Attention should be given to the textures in this anime-style drawing: the fluffy softness of the cake, the creamy glossiness of the frosting, the juicy freshness of the strawberries, and the smooth, reflective surface of the porcelain plate. By detailing these elements, the strawberry shortcake will remain distinct and consistently recognizable in each illustration, capturing the essence of a tranquil Japanese anime cafe scene.
It’s not perfect but i’m getting pretty consistent images. At least 1 of 15 is going to be good. Sometimes it rewrites the prompt even with “the trick”. Those are the images that aren’t consistent.
I am profoundly frustrated by the lack of access to the seed and the inability to disable prompt revision in the updated Dall-E model. I make use of extremely detailed prompts in an attempt to keep a consistent style (a task that wouldn’t require so much effort if we could specify the seed). However, the model is continuously making completely arbitrary stylistic decisions when expanding my prompts, which entirely contradict the design choices I am trying to make. I have tried the “hack” mentioned in the docs to persuade the model to exercise a light touch with prompt revisions, to no avail. To give a clearer view of what I’m experiencing: I am currently trying to achieve a 3D-animation style akin to Pixar films. I’ve used the following stylistic guidance:
Emulate the 3D-animation style of blockbuster, 21st-Century children’s films. Use clean, sharp lines; vibrant, saturated colors; dynamic, cinematic lighting; photo-realistic textures and three-dimensional depth. Characters should emulate the style of these films as well, featuring exaggerated heads with large, expressive eyes; compact, child-like limbs and bodies; and soft, friendly features. Animal characters should be antropomorphized. Pay meticulous attention to details in both characters and the surrounding environment.
Despite this, the revised prompts have referenced everything from “19th century children’s book illustrations,” to “extremely detailed wood carvings,” to “late 19th-century, Japanese Ukiyo-e woodblock prints.”

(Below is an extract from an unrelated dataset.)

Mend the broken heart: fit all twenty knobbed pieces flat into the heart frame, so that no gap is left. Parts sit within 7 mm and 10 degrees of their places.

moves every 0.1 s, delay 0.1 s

What gives? OpenAI has to ship some kind of a solution for this issue, because right now, it simply isn’t possible to exercise any real stylistic control.

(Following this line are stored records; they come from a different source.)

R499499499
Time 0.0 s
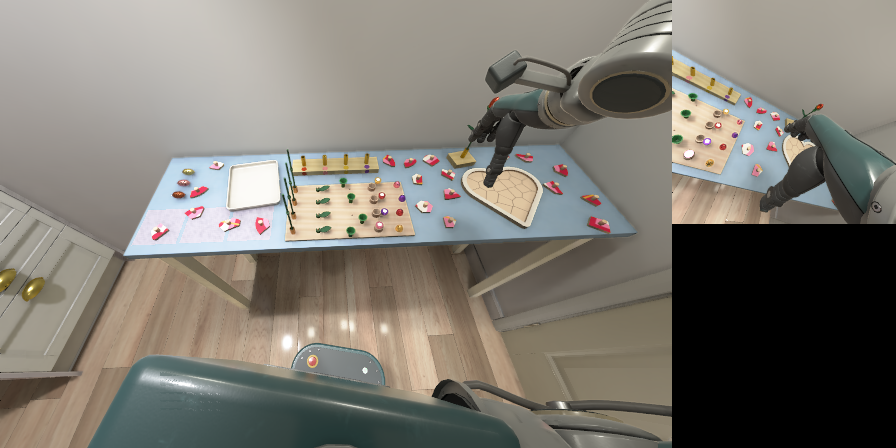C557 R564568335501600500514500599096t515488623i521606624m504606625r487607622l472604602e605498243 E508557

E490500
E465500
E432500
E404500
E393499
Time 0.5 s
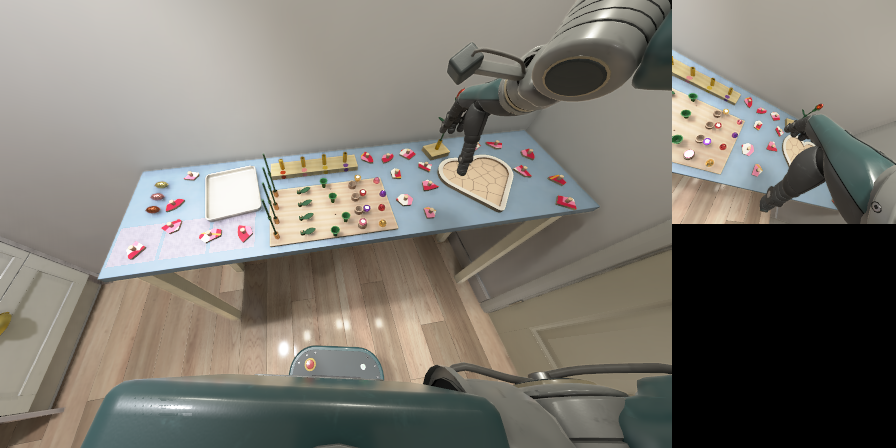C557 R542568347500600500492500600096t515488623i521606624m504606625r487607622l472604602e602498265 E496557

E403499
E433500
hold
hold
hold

In order for DALL-E 3 to really be commercially viable at scale, we definitely need access to the seed, a global gen_id (would be extremely helpful), and some mechanism for reducing prompt re-write strength. It’s not scalable (nor cost effective) to have to generate a variety of options and have some manual selection process to achieve the desired style/subject. I need to be able to have my desired and reproducible style (coming from prompt + seed + gen_id) to be able to really use this thing in my application. There’s no way they don’t fix this or else Dalle3 will be nothing more than a fun (and expensive) play thing, not a commercially viable tool.
I’m having the same experience. I don’t even think is prompt rewriting. It looks like it is using a different model. Using the same exact detailed prompt. Image 1 - ChatGPT D3. Image 2 will be in next post, D3 API.
I tried various examples and they all have major difference between image generation via ChatGPT Web Interface vs using the API.
I’m having the same problem. It’s like it’s using a completely different, incredibly low quality model for the API. Nowhere near the results I get on bing. Any official word from OpenAI? I paid money for this.
Same longstanding issue. Very clear difference between GPT and API images, can be easily verified by submitting same prompt to both. The main problem for me has been that I use GPT to prototype the prompting, but then once something is working consistently, it does not translate well over to the API. So it feels like you have to start over somewhat with the API, and that can get quite costly.